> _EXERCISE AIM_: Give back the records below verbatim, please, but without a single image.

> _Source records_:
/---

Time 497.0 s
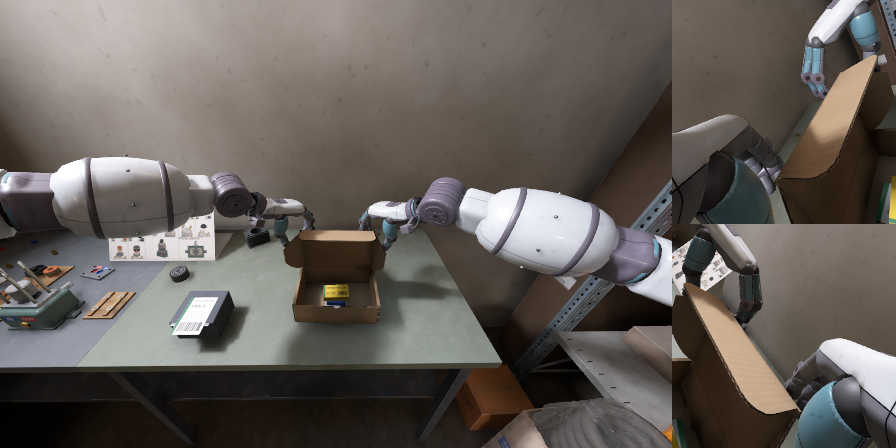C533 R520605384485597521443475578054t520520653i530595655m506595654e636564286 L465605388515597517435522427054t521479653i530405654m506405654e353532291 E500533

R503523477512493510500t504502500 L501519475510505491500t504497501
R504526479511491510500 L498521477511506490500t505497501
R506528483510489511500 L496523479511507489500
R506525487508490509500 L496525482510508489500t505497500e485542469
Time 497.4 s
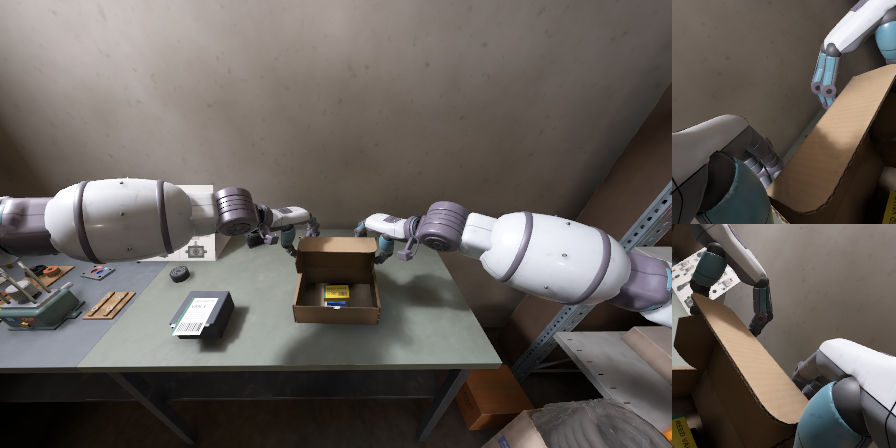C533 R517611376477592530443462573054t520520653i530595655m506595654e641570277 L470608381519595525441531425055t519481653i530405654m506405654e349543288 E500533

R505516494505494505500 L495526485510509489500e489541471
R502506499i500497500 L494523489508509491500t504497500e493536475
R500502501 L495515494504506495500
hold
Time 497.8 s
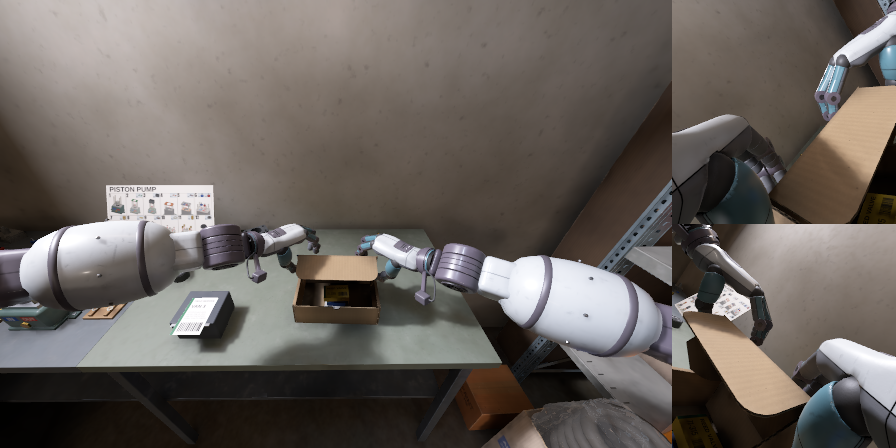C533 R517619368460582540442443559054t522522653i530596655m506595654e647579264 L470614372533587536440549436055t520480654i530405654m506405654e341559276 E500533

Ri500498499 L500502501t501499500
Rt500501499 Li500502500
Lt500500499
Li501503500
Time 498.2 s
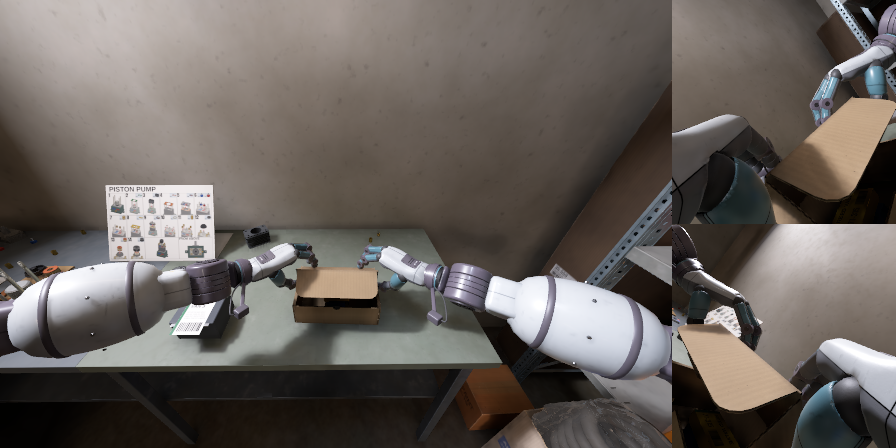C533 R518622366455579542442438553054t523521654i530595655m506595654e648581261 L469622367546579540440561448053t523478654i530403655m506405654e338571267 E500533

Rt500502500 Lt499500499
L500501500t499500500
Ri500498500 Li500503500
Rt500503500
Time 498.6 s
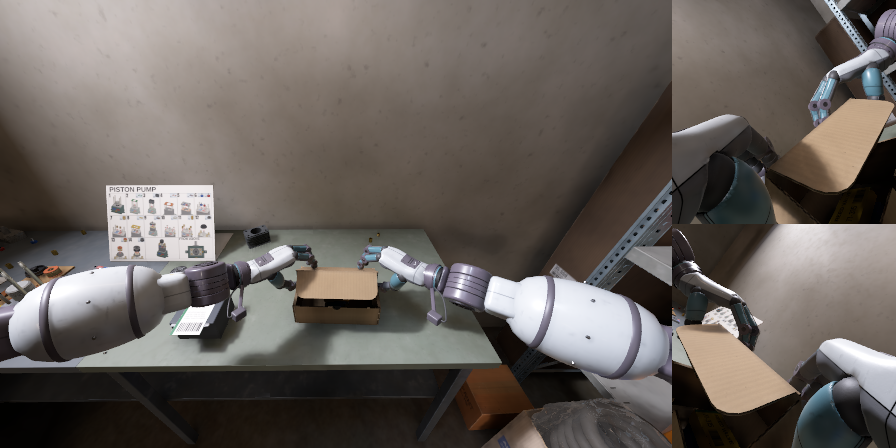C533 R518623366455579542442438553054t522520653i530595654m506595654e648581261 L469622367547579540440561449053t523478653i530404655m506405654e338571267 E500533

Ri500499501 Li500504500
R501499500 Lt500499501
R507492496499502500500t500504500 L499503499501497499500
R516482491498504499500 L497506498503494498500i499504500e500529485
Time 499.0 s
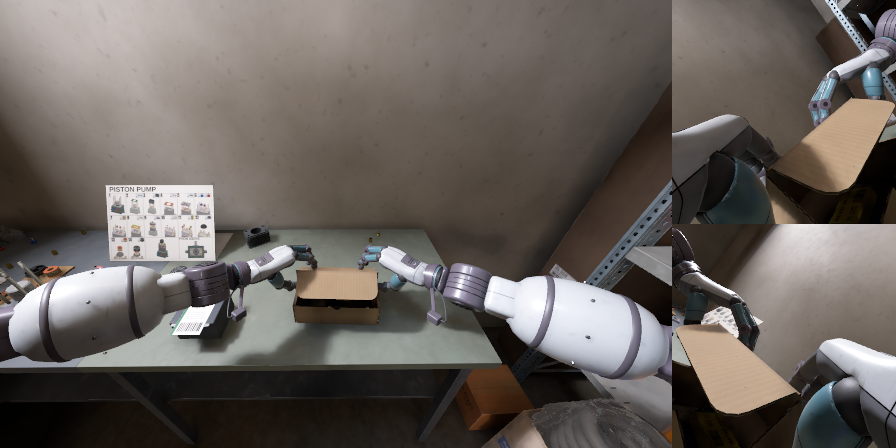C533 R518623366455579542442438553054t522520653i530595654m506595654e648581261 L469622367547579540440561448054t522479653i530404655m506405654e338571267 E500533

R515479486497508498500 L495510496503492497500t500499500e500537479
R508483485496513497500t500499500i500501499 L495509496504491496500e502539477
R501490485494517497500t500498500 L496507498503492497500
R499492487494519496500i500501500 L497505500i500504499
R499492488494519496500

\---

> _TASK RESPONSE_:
Time 497.0 s
C533 R520605384485597521443475578054t520520653i530595655m506595654e636564286 L465605388515597517435522427054t521479653i530405654m506405654e353532291 E500533

R503523477512493510500t504502500 L501519475510505491500t504497501
R504526479511491510500 L498521477511506490500t505497501
R506528483510489511500 L496523479511507489500
R506525487508490509500 L496525482510508489500t505497500e485542469
Time 497.4 s
C533 R517611376477592530443462573054t520520653i530595655m506595654e641570277 L470608381519595525441531425055t519481653i530405654m506405654e349543288 E500533

R505516494505494505500 L495526485510509489500e489541471
R502506499i500497500 L494523489508509491500t504497500e493536475
R500502501 L495515494504506495500
hold
Time 497.8 s
C533 R517619368460582540442443559054t522522653i530596655m506595654e647579264 L470614372533587536440549436055t520480654i530405654m506405654e341559276 E500533

Ri500498499 L500502501t501499500
Rt500501499 Li500502500
Lt500500499
Li501503500
Time 498.2 s
C533 R518622366455579542442438553054t523521654i530595655m506595654e648581261 L469622367546579540440561448053t523478654i530403655m506405654e338571267 E500533

Rt500502500 Lt499500499
L500501500t499500500
Ri500498500 Li500503500
Rt500503500
Time 498.6 s
C533 R518623366455579542442438553054t522520653i530595654m506595654e648581261 L469622367547579540440561449053t523478653i530404655m506405654e338571267 E500533

Ri500499501 Li500504500
R501499500 Lt500499501
R507492496499502500500t500504500 L499503499501497499500
R516482491498504499500 L497506498503494498500i499504500e500529485
Time 499.0 s
C533 R518623366455579542442438553054t522520653i530595654m506595654e648581261 L469622367547579540440561448054t522479653i530404655m506405654e338571267 E500533

R515479486497508498500 L495510496503492497500t500499500e500537479
R508483485496513497500t500499500i500501499 L495509496504491496500e502539477
R501490485494517497500t500498500 L496507498503492497500
R499492487494519496500i500501500 L497505500i500504499
R499492488494519496500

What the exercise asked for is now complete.